It seems counterintuitive that a wealthy city like New York could also be the home of tons of homeless people sleeping out on the streets. That is when Rosanne Haggarty decided to make a difference in the world by creating a nonprofit organization called Common Ground. She fixed up the old Times Square Hotel to provide a home for all the homeless and services, such as job training and healthcare. She was able to successfully house many homeless people, but there were still so many out living on the streets who didn’t know about her program. She needed a way to get them inside so she called Becky Kanis, a former special operations commander for help.
They decided to head out onto the streets and find out exactly why the homeless were still living on the streets and not in the hotel. They interviewed the people on the streets and ranked them 0-8, eight being that they were going to die on the streets soon. They called this the vulnerability index, which allowed Kanis and her team to figure out who needed the most help. They would proceed to help these people first and work their way down the index.
Rosanne Haggarty has dedicated her life to making sure these homeless people are off the streets and have a place to live, even though it takes years to get some of them inside. Overall, she has been able to get the level of chronically homeless people in Times Square down to zero and now she is being called up from other cities to start the Common Ground program across the country. She is also working with Kanis to try and address another big issue, which is the lack of affordable housing. Common Ground has made a huge impact in the homeless community by providing homes for over 7,500 people and it still continues to grow.
It seems counterintuitive that having homeless people living on the streets is actually more expensive than trying to get them back on their feet. That is when the psychologist from New York University, Sam Tsemberis, decided to take action and come up with a plan to get the people off of the streets. His plan was to not make the chronically homeless sign any forms or pass any tests to be able to live in a home, considering the fact that most of them were alcoholics, traumatized, or had some sort of brain damage. Instead his plan would offer them a place to live, free counseling, and therapy.
Sam called his group Pathways to Housing, which provided apartments to 242 chronically homeless people with no questions asked as part of a large test. After five years 88 percent of the people still lived in their apartments and the cost for them to live in the home was less than it would have been if they were out on the street. There needed to be someone to plan, build, and manage the buildings or the homeless. That is when Matt Minkevitch and Kerry Bate, who have both worked with the homeless in Utah for many years, decided to get Lloyd Pendleton involved, who was an executive manager for the LDS chruch Welfare Department. He was able to receive donations from the church and grants from the government in which he used to make sure all chronic homeless people were placed in homes.

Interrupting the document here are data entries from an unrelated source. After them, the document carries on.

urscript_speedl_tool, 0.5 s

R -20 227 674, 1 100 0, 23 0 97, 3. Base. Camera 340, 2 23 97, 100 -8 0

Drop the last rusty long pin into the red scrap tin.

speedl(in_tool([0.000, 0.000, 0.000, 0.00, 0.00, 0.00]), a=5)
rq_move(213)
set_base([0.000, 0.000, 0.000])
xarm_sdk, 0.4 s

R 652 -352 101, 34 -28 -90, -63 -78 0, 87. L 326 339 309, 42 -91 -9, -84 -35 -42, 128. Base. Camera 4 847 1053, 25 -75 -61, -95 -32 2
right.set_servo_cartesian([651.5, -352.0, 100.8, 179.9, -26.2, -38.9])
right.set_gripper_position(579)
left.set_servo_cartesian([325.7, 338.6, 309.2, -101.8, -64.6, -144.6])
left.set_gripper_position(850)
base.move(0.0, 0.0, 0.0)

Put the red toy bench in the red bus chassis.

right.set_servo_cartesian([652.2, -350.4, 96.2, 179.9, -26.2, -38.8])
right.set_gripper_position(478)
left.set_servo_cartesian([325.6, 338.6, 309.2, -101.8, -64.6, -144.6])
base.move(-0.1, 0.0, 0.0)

These people now placed in a real home were able to become a whole new person and have a second chance at their lives. Salt Lake City was able to destroy chronic homelessness and hopefully other countries across the world could too with the help of programs like these.
It seems counterintuitive that there are still so many people living out on the streets without homes, especially those with mental disabilities and life threatening diseases. An organization called Common Ground, along with twenty other organizations that focus on homelessness are trying to put an end to it. They have significantly reduced the amount of homeless people in many popular cities such as New York, Denver, and Wichita are some examples. In Los Angeles, the homeless capital, providing homeless people with homes is 40 percent cheaper than it is to leave them out on the streets. The group called Pathways to Housing made this point clear with their approach called “Housing First”which showed that all people really needed was a place to live, rather than being told they had to become drug and alcohol free first.
Common Ground has discovered that among the homeless there are many subgroups such as veterans, mentally ill, above sixty years old, and those who can’t find housing with their pets. People all across the country are coming to help get rid of homelessness forever. This program helped the chronic homeless from so many cities get into homes and to be seen as real human beings, rather than people who didn’t have a life for themselves and who lived on the street.